Thanks for your detailed explanation.
I would like to elaborate the current process, the driver file for this is DMCR which is a parameter file having ORG and DEPT and DMEP, employer file consists of employee details like employee number etc., (for ex. 1010000984 where the first 3 digits indicate ORG 101 and the last 3 digits 984 indicates the DEPT, with some logic we could find the DEPT from the employee number (here for ex., the last three digits of the employee number 984 corresponds to DEPT 100, similarly last three digits of the employee number 985 corresponds to DEPT 101 like so on), due to flaw in creating the employee numbers and loading into the DMEP file which is a VSAM Key sequential file the records as as follows:

ORG EMP-NO DEPT
101 1010000984 100
101 1010000985 101
101 1010001984 100
101 1010001985 101

by looking the above data because of the ORG and EMP-NO are only the Key, the DEPT number was not in sorted order. This is already in production so we can't change the numbering system for the entire system now.

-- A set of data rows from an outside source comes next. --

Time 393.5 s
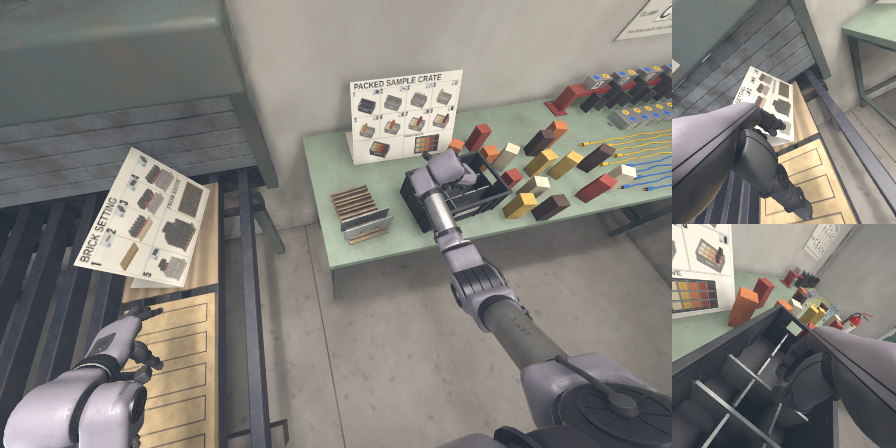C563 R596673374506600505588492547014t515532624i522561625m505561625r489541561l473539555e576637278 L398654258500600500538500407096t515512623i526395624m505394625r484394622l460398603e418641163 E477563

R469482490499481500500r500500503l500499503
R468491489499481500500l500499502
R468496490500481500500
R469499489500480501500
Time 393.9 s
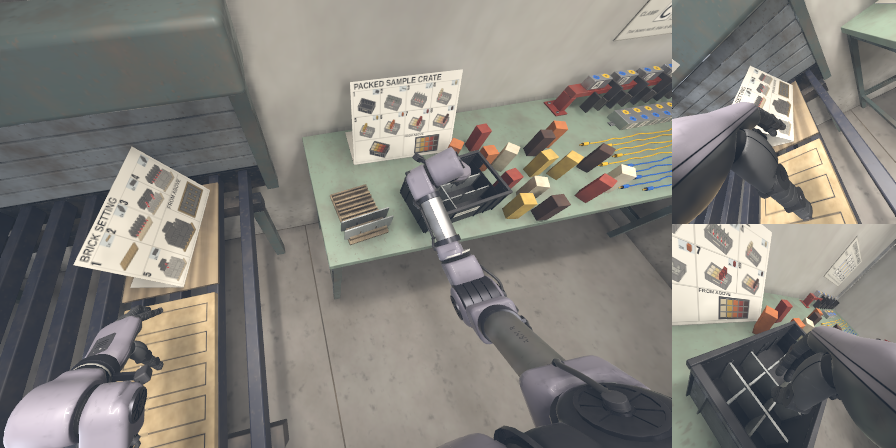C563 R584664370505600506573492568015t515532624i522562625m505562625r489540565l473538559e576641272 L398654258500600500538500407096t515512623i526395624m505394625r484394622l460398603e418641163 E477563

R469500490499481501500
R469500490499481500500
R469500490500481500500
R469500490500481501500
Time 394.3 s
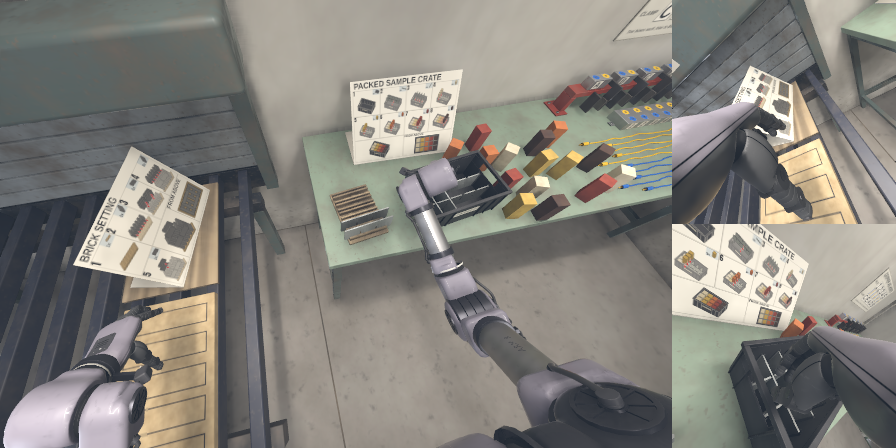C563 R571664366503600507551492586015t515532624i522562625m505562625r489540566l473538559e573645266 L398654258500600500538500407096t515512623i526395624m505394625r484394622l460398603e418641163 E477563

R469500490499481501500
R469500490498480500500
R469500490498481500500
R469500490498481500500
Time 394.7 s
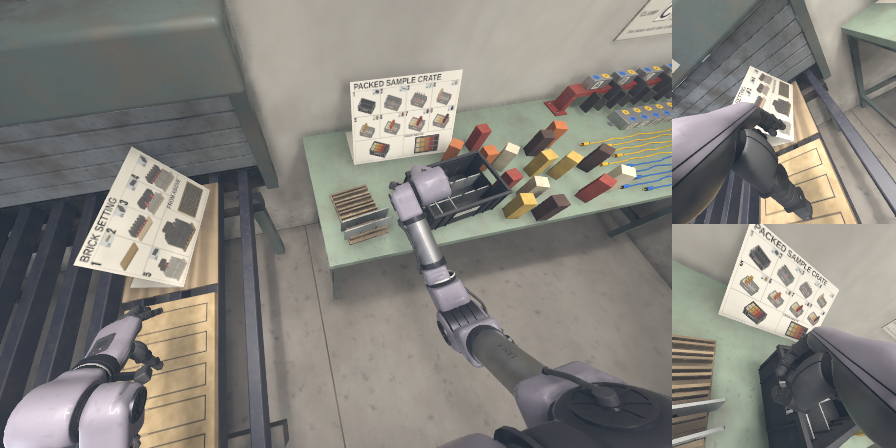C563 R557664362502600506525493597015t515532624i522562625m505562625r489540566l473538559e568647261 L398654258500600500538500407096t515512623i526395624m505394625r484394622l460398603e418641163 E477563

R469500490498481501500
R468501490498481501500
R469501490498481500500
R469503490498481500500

Now while processing the first record from DMEP 1010000984 , read the DMCR with key as ORG 101 and DEPT 100 , from that record read another file DEPT with ORG 101 DEPT 100 and DESG 'Developer' if found do further processing else go for next employee number and continue the same process:

Because of the flaw in the employee numbering system for 3rd record it will again read the DEPT file for DEPT 100 details hence causing more number of DEPT file reads, instead of this process as i mentioned above load all the records of DEPT file into the table , for each employee number based on the ORG and DEPT search the table and get the DEPT details for further processing.

So here the question is by loading all the records of DEPT (around 1600 records ) details once into table and search the table instead of doing an I/O operation on DEPT file can we improve the performance of the execution time of the program?